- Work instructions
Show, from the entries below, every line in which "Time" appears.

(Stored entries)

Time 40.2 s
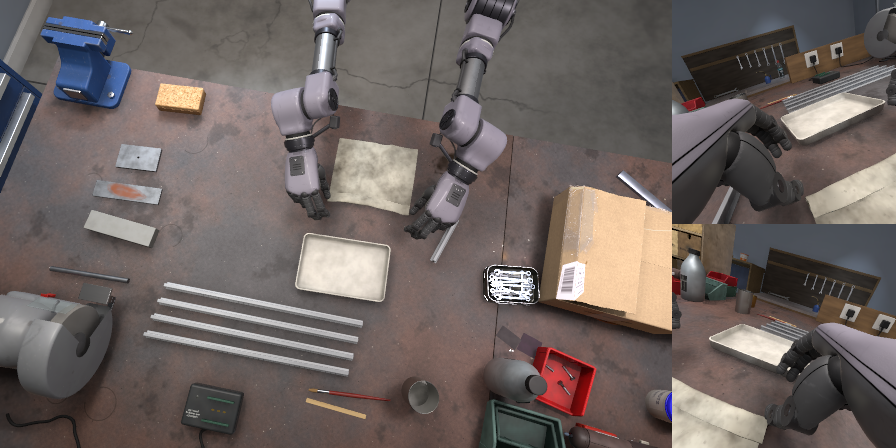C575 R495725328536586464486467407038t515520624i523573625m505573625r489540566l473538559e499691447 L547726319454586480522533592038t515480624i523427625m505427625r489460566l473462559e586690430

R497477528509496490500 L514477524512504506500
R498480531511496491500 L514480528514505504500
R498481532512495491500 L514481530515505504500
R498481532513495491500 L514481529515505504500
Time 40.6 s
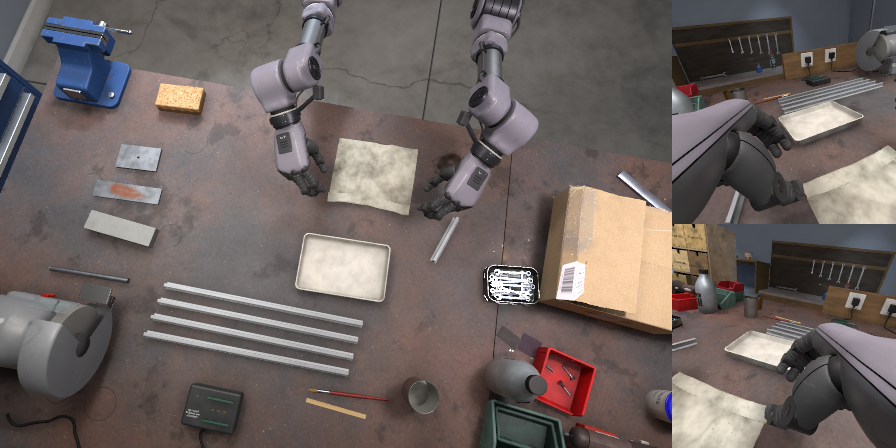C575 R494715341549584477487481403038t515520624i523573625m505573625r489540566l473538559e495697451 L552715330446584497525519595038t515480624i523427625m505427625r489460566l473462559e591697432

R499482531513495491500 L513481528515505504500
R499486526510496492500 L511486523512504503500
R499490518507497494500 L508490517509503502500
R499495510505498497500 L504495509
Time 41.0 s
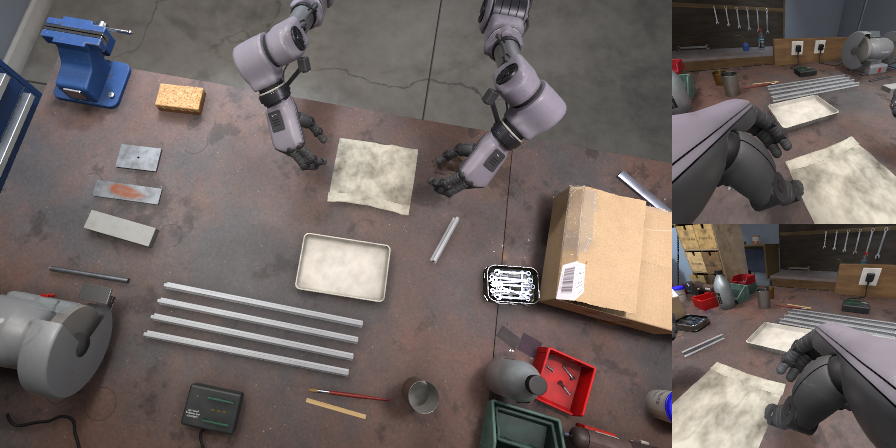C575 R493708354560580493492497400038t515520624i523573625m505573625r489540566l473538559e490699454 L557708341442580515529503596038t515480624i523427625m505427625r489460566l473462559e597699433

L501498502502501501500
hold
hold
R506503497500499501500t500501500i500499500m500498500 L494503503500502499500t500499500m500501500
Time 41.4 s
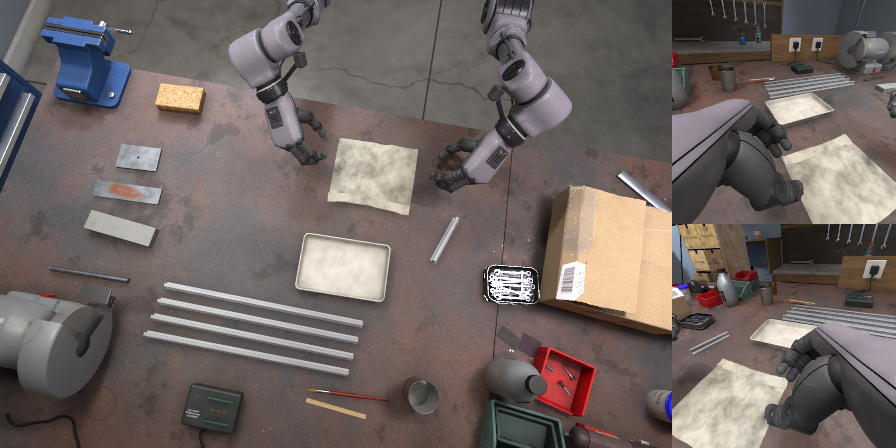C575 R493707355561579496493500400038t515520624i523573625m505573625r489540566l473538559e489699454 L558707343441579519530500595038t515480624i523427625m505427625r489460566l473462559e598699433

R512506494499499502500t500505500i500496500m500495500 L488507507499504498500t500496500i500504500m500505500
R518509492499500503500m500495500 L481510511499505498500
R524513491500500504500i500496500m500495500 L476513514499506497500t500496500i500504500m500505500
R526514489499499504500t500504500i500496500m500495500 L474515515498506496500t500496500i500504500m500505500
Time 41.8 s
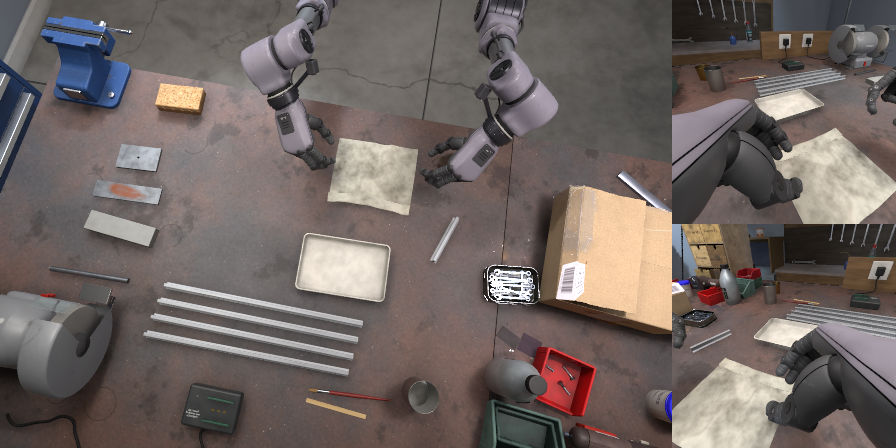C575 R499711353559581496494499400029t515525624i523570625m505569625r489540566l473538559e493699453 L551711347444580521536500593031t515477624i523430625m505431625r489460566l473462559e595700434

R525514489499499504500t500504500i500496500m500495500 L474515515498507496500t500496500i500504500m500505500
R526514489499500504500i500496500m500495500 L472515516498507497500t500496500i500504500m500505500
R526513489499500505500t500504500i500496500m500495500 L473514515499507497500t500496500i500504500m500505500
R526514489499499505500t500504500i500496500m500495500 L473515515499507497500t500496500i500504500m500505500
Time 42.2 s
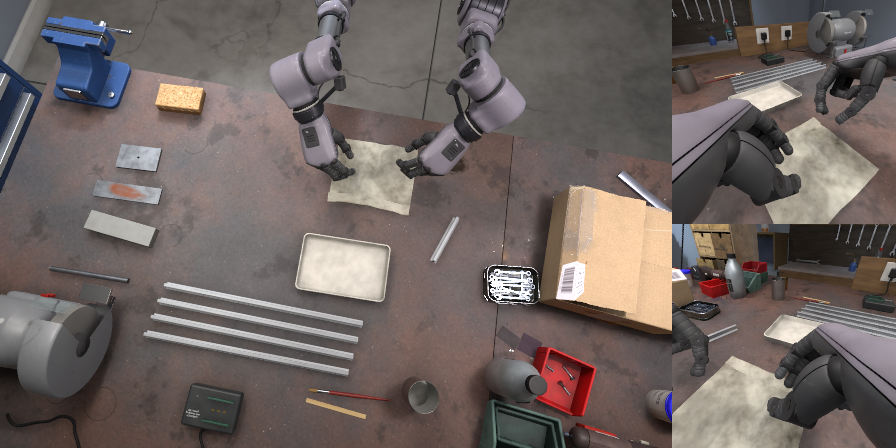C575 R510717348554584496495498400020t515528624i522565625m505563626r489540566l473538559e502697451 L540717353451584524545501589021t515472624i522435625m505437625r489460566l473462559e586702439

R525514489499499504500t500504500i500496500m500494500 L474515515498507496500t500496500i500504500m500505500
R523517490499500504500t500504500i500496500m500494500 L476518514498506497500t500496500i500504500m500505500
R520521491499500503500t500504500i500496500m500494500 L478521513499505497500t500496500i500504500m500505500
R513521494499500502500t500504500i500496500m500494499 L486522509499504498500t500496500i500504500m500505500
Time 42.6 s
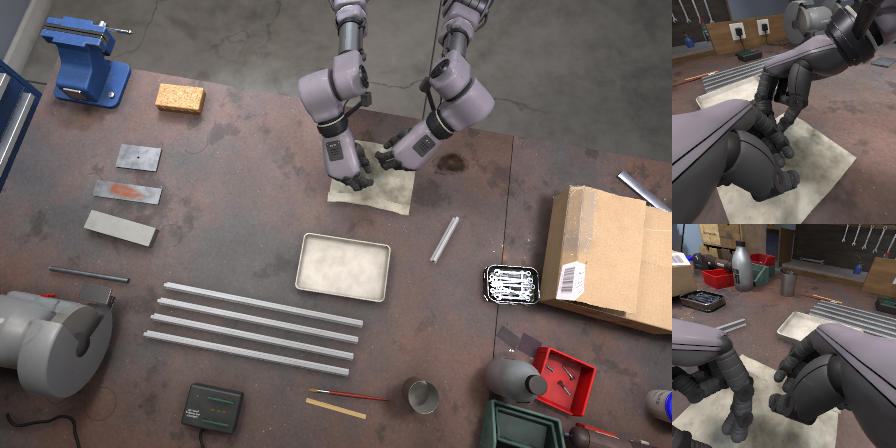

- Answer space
Time 40.2 s
Time 40.6 s
Time 41.0 s
Time 41.4 s
Time 41.8 s
Time 42.2 s
Time 42.6 s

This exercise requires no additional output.